Artificial intelligence makes these exercises even more valuable. Instead of sending the same generic phishing email to every employee, AI can help trainers generate realistic scenarios tailored to specific roles. A procurement employee might receive a fake vendor invoice. An executive could receive a spoofed message that appears to come from a board member. New hires and experienced employees can receive different scenarios based on their responsibilities and risk profiles.

This level of personalization matters because attackers are already doing it. Cybercriminals are using AI to create increasingly convincing messages that mirror real business communications. An estimated 3.4 billion phishing emails reach inboxes every day, and approximately 82.6% are now AI-generated. If threat actors are becoming more sophisticated, cybersecurity training must evolve at the same pace.

Leveraging AI and Video for Microlearning

The problem is that this evolution is near impossible to accomplish in an annual seminar. New phishing emails happen every hour. Instead, organizations should embrace microlearning, the practice of delivering information in short, focused, and easily digestible formats. Rather than asking employees to sit through a singular lengthy training session where unique phishing tips might be lost on them by the end, organizations can provide quick learning moments for new individual scams or threat tactics as they happen and reinforce critical concepts. Historically, this would take too much time and bandwidth of a training team (which typically is not large even in a large company). But AI tools are making it easier now.

For example, to make short, quick videos, one approach is to use Camtasia Snagit's step-capture functionality to document a singular process by automatically capturing images of each step. Those images can then be imported into Camtasia.ai and transformed into a short instructional video complete with AI-generated narration and transcription.

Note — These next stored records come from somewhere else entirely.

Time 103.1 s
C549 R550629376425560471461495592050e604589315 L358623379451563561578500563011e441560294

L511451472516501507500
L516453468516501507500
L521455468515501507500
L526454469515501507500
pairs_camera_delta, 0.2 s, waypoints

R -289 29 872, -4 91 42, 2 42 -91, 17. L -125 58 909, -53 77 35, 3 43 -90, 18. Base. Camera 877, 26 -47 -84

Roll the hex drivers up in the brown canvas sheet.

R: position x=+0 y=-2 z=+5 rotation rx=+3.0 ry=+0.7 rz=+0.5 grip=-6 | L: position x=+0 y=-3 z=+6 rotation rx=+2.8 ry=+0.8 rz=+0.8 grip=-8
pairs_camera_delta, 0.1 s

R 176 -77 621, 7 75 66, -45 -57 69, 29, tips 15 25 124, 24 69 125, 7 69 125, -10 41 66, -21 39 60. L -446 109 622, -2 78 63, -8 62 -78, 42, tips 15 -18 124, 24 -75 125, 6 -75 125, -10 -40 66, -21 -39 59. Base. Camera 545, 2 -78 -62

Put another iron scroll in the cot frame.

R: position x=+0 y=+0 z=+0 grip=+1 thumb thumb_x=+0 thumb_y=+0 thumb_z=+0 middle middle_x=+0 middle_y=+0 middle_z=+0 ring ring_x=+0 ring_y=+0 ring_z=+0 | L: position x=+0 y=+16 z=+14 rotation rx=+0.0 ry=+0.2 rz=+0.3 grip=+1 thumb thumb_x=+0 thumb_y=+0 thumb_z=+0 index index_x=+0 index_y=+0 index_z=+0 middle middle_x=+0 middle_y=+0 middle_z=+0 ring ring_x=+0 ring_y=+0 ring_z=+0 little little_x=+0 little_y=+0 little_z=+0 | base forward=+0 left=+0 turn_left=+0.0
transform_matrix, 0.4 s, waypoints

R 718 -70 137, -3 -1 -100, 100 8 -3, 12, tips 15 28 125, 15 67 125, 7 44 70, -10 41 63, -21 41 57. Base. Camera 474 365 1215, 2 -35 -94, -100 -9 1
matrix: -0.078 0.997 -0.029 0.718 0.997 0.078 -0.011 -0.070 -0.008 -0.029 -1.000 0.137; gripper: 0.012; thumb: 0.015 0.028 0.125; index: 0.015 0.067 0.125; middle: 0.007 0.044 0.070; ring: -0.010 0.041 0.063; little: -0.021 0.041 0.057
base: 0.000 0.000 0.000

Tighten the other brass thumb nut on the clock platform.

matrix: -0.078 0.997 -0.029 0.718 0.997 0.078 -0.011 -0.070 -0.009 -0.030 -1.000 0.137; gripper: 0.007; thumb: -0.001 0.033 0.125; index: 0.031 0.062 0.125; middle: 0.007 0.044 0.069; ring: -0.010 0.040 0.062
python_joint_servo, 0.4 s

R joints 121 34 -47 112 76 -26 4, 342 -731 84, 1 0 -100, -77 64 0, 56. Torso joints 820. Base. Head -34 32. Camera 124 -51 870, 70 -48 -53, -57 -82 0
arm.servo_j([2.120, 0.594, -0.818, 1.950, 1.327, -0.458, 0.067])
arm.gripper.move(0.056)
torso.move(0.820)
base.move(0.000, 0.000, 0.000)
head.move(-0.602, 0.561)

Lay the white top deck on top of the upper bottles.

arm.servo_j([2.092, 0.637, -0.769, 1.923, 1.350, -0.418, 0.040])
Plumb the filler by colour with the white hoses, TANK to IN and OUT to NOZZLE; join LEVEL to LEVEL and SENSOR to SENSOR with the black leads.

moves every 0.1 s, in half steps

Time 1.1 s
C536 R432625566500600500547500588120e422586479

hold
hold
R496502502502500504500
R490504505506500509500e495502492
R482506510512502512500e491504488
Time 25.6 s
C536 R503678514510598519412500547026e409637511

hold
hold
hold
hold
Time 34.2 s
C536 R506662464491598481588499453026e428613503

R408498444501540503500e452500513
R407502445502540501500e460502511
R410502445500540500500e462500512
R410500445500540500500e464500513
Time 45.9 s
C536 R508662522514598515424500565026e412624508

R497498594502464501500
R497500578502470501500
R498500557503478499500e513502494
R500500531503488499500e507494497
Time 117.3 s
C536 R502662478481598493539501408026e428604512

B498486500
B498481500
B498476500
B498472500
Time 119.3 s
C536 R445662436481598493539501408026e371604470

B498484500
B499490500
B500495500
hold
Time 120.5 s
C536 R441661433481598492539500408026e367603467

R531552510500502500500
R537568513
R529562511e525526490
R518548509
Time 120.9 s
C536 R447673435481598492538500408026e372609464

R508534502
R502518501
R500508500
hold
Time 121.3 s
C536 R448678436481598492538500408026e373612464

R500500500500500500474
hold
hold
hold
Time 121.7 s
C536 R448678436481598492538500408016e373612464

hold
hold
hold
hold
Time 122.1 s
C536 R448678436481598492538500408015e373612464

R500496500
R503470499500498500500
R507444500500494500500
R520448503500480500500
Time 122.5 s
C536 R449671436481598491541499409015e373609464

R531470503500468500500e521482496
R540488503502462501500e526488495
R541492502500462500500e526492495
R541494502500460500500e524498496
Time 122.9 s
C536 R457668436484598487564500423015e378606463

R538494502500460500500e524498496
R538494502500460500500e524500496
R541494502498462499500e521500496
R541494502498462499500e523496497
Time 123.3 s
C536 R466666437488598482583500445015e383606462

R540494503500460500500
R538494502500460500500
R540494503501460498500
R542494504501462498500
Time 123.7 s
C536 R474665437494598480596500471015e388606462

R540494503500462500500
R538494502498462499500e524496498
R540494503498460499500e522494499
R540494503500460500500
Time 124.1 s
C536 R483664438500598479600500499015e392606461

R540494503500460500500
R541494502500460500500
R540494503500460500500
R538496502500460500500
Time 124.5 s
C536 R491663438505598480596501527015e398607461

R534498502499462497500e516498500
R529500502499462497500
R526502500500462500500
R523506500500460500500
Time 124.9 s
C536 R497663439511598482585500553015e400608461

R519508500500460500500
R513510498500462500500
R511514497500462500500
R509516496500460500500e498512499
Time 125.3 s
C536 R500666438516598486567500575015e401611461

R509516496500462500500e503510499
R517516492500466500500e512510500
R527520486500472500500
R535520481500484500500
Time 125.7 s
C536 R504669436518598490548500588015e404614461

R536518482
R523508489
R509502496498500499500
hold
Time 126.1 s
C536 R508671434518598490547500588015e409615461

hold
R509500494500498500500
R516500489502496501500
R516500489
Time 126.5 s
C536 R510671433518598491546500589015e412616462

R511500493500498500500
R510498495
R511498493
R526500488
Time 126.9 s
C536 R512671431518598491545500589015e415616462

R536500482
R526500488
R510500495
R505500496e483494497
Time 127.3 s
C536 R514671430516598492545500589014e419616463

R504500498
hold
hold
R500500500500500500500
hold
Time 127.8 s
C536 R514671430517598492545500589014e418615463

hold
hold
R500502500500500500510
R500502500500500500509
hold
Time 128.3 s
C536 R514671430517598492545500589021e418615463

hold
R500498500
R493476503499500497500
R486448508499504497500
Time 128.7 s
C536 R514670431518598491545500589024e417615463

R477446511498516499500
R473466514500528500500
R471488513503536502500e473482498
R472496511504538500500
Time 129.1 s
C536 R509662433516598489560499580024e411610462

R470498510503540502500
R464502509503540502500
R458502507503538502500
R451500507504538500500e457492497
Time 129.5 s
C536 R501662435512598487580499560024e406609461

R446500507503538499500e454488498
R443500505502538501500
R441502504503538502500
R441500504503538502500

There are other technologies and means of doing this that help trainers create professional learning content that is easy to update and distribute.

It becomes a lighter lift and the training is more timely, more relevant, and more likely to be consumed by busy employees.

Cyber threats are becoming more sophisticated, personalized, and difficult to detect. As AI continues to reshape the threat landscape, cybersecurity training must evolve as well. Insurance organizations need to evolve training programs from what's mandatory to a continuous, engaging, and tailored approach to the realities employees face every day. That means leveraging AI, embracing microlearning, incorporating gamification, and adopting the communication techniques that marketers have used successfully for years.

The goal is still to make training clear, but it is also to make it memorable. In an industry where one click can lead to a significant breach, creating training that employees actually remember may be one of the most important security investments an insurer can make.